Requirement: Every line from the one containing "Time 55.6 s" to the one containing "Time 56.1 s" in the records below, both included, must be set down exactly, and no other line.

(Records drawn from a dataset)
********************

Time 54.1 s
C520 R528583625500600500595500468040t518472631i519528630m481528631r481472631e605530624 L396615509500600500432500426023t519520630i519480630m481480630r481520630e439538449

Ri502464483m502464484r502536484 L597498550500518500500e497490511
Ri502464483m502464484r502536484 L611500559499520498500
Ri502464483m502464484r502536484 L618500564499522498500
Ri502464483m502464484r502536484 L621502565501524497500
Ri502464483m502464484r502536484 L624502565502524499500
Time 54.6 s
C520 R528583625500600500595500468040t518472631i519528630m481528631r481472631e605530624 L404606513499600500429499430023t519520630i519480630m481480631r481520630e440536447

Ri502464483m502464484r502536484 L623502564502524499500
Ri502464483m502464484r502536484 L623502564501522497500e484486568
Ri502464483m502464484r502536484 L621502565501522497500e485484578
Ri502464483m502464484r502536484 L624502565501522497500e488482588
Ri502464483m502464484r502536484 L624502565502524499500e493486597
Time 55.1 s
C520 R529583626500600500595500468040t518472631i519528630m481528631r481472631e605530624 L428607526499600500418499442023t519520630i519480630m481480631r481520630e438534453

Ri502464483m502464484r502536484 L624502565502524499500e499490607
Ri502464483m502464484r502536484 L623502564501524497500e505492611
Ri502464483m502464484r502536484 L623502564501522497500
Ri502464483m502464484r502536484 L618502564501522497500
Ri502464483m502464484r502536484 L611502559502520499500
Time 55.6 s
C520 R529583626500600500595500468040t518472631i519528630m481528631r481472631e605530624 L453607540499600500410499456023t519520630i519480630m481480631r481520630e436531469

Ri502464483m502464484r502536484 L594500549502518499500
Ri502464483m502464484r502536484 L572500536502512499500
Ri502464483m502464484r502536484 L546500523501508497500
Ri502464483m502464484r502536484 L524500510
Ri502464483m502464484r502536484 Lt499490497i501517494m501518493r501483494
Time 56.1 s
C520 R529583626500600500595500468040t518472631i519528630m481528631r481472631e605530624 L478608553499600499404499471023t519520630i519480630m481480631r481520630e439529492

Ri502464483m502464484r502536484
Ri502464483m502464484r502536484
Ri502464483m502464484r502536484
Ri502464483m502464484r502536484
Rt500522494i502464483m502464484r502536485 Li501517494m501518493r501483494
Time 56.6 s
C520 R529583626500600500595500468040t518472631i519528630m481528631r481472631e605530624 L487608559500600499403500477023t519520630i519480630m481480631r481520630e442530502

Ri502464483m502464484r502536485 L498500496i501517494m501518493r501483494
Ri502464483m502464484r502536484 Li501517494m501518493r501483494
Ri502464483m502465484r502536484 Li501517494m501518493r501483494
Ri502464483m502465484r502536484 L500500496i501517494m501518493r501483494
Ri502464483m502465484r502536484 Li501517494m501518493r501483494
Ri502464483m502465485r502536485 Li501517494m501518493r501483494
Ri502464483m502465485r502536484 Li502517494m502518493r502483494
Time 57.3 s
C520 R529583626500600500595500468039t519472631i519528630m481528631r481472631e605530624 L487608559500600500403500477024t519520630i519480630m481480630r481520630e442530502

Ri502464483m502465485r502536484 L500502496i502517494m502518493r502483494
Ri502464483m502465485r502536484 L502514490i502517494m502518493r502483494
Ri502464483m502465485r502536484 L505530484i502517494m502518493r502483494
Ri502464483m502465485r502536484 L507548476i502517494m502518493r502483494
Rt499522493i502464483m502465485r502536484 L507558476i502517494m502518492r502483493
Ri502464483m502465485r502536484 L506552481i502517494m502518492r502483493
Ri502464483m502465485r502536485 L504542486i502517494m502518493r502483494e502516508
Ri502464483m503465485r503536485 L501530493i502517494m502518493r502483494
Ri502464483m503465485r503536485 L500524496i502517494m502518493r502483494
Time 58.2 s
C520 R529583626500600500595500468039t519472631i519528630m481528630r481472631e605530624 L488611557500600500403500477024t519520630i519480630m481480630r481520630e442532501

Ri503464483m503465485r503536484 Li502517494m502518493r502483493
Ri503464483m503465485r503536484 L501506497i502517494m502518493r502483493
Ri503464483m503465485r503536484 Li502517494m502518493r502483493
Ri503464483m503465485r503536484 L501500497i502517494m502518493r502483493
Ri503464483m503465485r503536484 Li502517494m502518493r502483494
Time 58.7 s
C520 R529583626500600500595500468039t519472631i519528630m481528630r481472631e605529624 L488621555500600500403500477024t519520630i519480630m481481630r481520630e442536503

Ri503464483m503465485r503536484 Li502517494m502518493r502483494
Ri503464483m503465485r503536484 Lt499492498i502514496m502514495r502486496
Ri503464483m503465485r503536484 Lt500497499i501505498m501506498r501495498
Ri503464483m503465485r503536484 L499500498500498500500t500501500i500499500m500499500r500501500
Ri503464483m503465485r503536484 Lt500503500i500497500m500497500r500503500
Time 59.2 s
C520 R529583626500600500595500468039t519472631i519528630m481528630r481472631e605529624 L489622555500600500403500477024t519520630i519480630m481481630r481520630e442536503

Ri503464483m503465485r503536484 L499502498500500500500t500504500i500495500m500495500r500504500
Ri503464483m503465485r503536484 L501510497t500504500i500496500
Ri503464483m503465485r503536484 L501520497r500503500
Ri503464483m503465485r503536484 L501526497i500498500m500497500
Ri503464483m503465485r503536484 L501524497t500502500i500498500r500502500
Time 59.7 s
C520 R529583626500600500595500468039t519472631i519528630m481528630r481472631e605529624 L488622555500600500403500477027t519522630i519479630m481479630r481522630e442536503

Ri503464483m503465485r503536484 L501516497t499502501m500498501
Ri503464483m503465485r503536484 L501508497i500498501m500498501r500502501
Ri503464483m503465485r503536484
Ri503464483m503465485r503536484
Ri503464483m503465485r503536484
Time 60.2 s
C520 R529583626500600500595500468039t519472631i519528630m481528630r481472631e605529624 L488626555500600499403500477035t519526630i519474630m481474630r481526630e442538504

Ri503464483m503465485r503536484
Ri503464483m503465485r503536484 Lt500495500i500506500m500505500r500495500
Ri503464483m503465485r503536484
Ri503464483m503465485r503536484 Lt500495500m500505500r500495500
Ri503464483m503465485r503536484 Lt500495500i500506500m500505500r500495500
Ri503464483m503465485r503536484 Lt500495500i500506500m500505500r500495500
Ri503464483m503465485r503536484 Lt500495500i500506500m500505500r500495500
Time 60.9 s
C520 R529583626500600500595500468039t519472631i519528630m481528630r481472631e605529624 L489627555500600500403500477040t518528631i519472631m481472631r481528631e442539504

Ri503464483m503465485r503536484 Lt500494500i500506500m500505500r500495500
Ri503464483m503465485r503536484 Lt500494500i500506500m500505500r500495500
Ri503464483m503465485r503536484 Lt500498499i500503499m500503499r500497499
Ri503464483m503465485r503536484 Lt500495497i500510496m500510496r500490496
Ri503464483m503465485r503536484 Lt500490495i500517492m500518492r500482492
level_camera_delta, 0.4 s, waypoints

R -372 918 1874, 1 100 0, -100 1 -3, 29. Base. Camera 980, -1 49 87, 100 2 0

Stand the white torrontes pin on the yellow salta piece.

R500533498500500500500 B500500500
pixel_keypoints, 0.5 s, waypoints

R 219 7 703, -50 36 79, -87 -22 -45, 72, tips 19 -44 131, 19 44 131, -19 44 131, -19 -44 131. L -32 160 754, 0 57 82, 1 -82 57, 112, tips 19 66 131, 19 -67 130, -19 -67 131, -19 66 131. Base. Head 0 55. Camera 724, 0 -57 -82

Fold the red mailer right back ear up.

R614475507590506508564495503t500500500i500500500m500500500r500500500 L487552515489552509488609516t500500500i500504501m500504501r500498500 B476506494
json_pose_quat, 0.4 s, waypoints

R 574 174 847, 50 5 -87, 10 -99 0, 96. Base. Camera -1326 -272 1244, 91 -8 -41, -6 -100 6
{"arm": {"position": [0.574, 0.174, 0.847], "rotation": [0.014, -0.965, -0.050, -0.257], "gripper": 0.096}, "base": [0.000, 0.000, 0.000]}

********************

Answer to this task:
Time 55.6 s
C520 R529583626500600500595500468040t518472631i519528630m481528631r481472631e605530624 L453607540499600500410499456023t519520630i519480630m481480631r481520630e436531469

Ri502464483m502464484r502536484 L594500549502518499500
Ri502464483m502464484r502536484 L572500536502512499500
Ri502464483m502464484r502536484 L546500523501508497500
Ri502464483m502464484r502536484 L524500510
Ri502464483m502464484r502536484 Lt499490497i501517494m501518493r501483494
Time 56.1 s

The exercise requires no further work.